Regulatory Decision Summary for Skyrizi

Crohn’s disease (CD) is a chronic inflammatory disease of the gastrointestinal tract characteristically associated with relapsing and remitting symptoms of abdominal pain, chronic diarrhea, weight loss, and fatigue. Symptoms present as acute periods of active symptoms (active disease or flare) among periods of quiescence (remission). CD is a progressive disease that can result in severe morbidity, including bowel damage, which may require surgery. Inflammation is typically segmental, asymmetrical, and transmural.

The benefits of Skyrizi are primarily demonstrated by two phase 3, multicentre, randomized, double-blind, placebo-controlled studies designed to evaluate the efficacy and safety of risankizumab as induction treatment (induction studies) in subjects with moderately to severely active CD, and a subsequent phase 3, multicentre, placebo-controlled study designed to evaluate the efficacy and safety of risankizumab as maintenance treatment (maintenance study) in subjects who achieved clinical response during the previous induction studies.

The induction studies demonstrated greater proportions of subjects receiving Skyrizi 600 mg IV compared to placebo as induction regimen achieved improvement in signs and symptoms of CD. Stool frequency and abdominal pain score (SF/APS) clinical remission and endoscopic response – including mucosal healing derived from ulcer-free endoscopy – at Week 12 favoured Skyrizi over placebo. The treatment response in favour of Skyrizi was observed independent of prior biologic or conventional therapy failure. Additional benefits in favour of Skyrizi were observed in health related quality of life assessed by the Inflammatory Bowel Disease Questionnaire (IBDQ).

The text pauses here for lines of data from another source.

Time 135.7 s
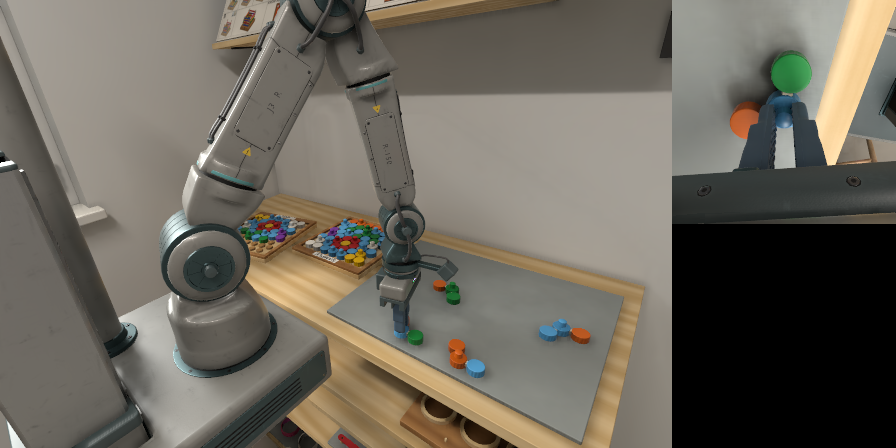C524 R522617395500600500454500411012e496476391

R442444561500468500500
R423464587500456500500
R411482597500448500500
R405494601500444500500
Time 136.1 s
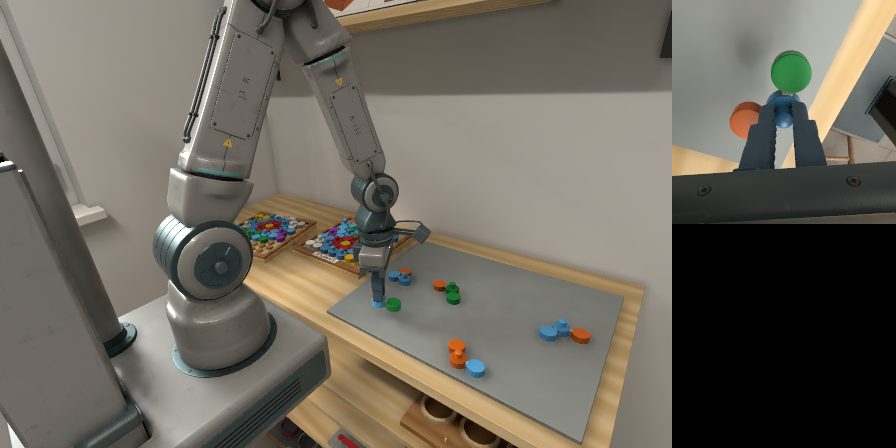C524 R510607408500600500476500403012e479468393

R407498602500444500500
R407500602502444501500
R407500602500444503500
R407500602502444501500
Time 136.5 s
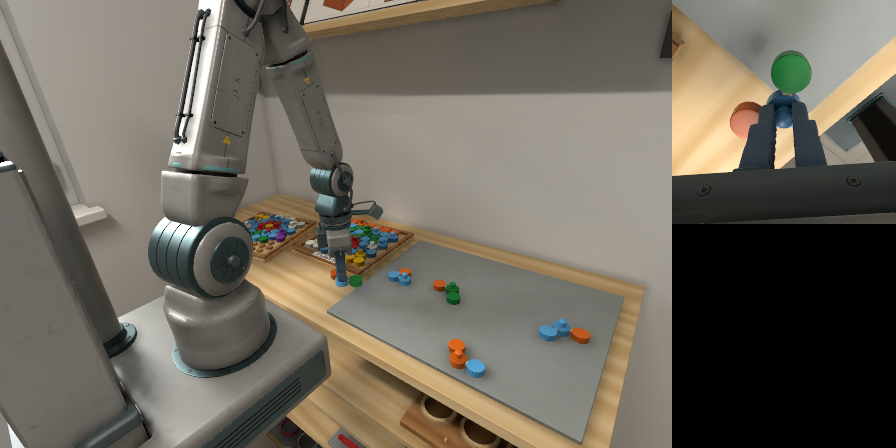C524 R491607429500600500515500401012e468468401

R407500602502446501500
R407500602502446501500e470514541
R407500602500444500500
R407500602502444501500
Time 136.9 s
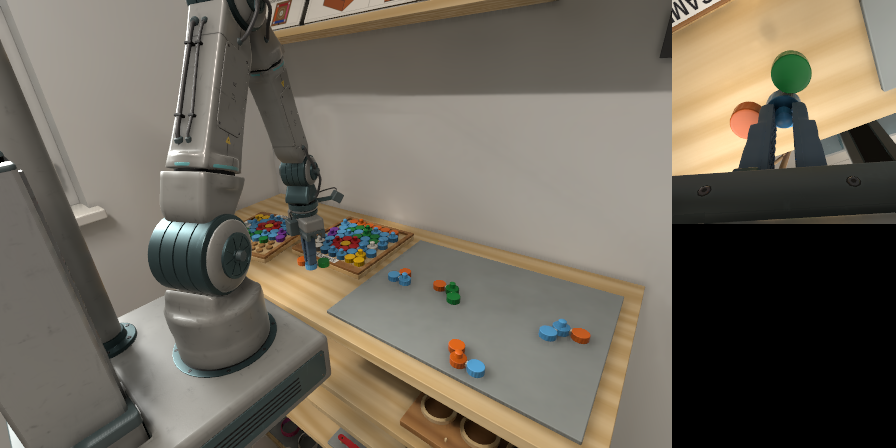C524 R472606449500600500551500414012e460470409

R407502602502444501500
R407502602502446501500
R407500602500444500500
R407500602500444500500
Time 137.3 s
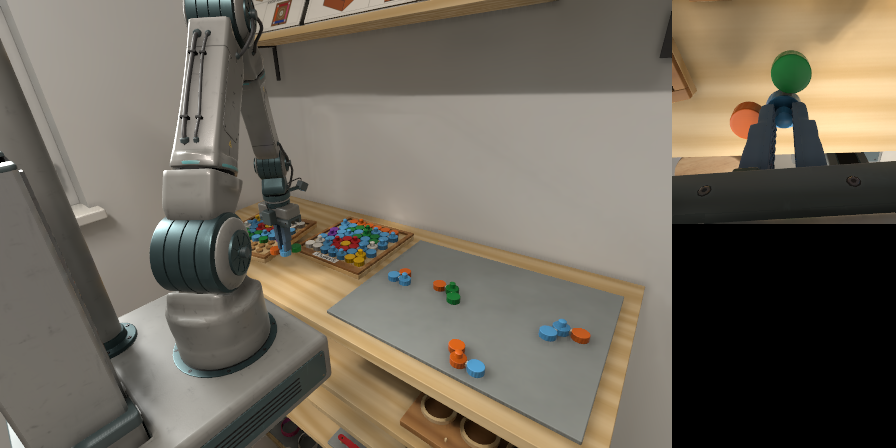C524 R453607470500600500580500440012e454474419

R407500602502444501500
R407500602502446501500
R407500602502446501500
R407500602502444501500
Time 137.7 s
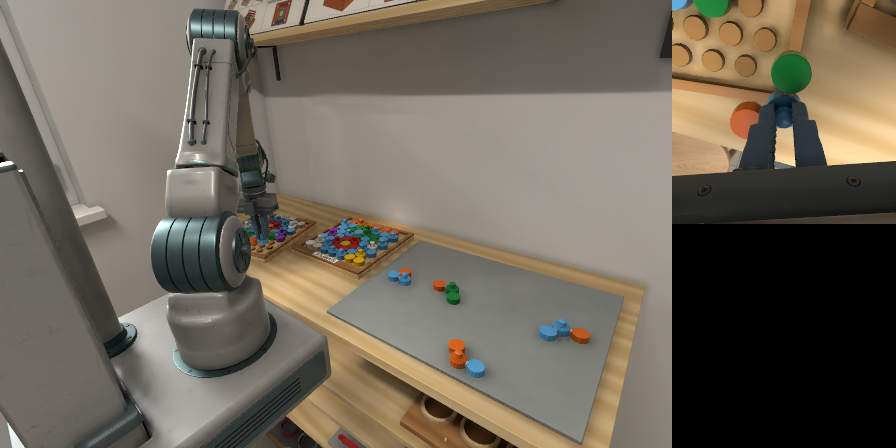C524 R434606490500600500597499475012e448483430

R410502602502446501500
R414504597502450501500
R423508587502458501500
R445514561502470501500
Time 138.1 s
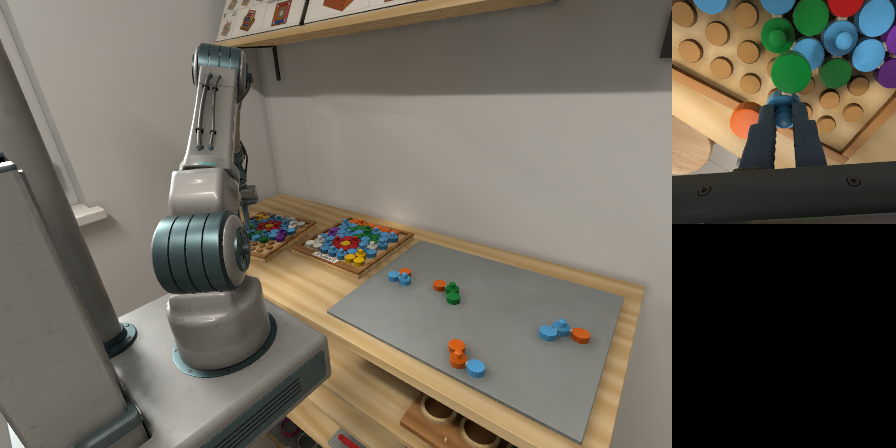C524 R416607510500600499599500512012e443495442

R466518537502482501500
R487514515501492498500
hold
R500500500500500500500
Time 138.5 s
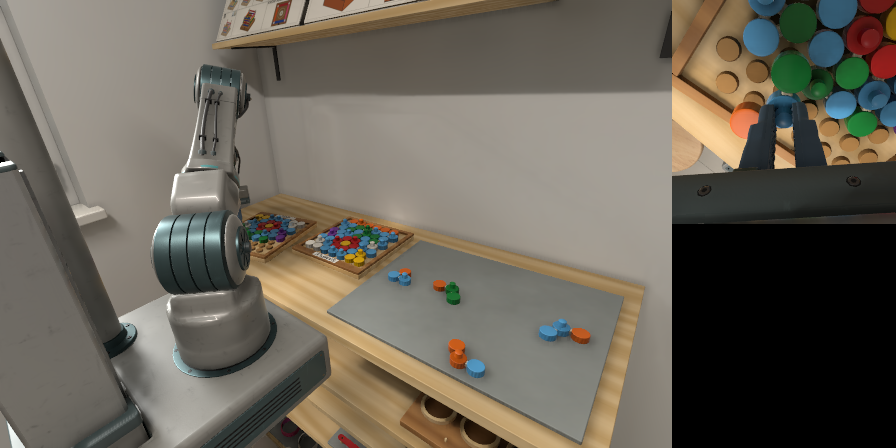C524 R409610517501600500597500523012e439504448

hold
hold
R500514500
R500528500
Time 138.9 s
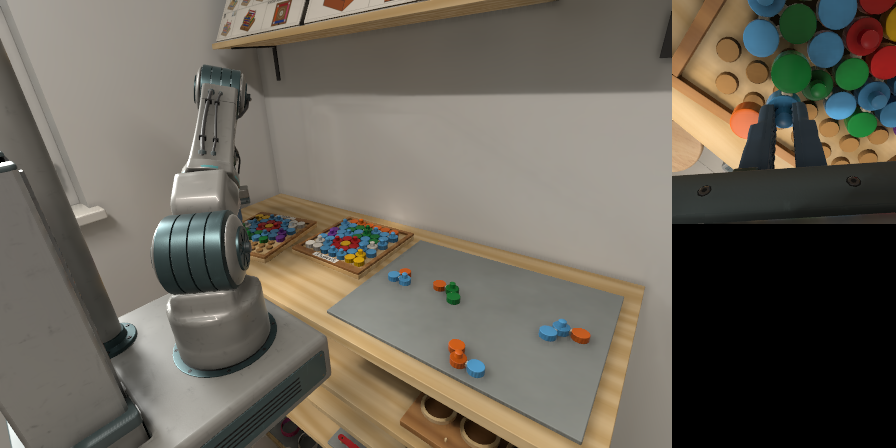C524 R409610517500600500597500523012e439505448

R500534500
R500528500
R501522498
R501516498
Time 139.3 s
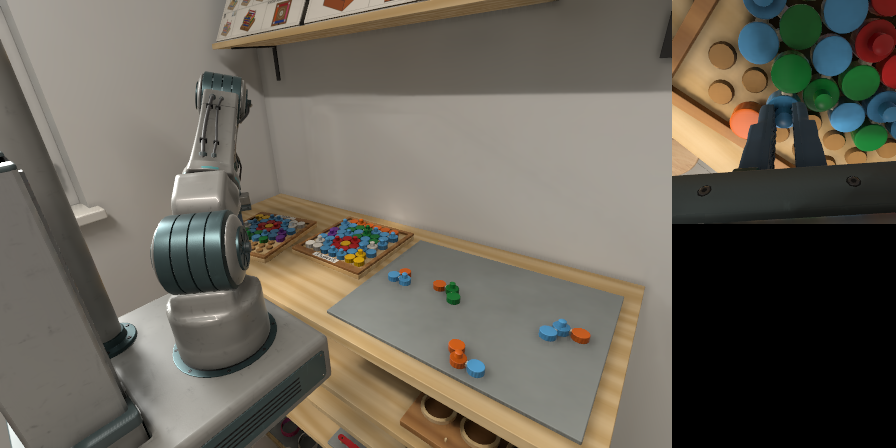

The maintenance study demonstrated greater proportions of subjects receiving Skyrizi 360 mg SC compared to placebo as maintenance regimen achieved SF/APS clinical remission and endoscopic response at Week 52 among those subjects who achieved SF/APS clinical response during induction regimen. Maintenance of clinical remission – clinical remission at Week 52 among subjects who achieved clinical remission at Week 0 – favoured SKYRIZI 360 mg SC relative to placebo.

Based on the data submitted, the safety profile of Skyrizi in subjects with CD is generally consistent with that previously established for subjects with psoriasis and psoriatic arthritis; however, hepatic adverse event(s) have emerged as a potential safety issue. The risk of hepatic adverse events will be monitored by pharmacovigilance measures as set out in the agreed upon post-market commitments.

Overall, based on the data evaluated as part of this submission, the BRDD considers the benefit-risk profile of Skyrizi to be favourable for the treatment of adults with moderately to severely active CD who had failed previous conventional or biologic therapies.

An updated Risk Management Plan (RMP) for Skyrizi was reviewed by Health Canada and considered acceptable.

The chemistry and manufacturing information submitted for Skyrizi has demonstrated that the drug substance and drug product can be consistently manufactured to meet the approved specifications."

Following review and requested revisions, the final labelling and Product Monograph were considered to be acceptable.

The overall, the benefit-harm-uncertainty profile is favourable for Skyrizi and the dosage strengths,360 mg/2.4 mL, 60 mg/mL for the recommended indication. A Notice of Compliance (NOC) was issued.

For further details about Skyrizi, please refer to the Product Monograph, approved by Health Canada and available through the Drug Product Database.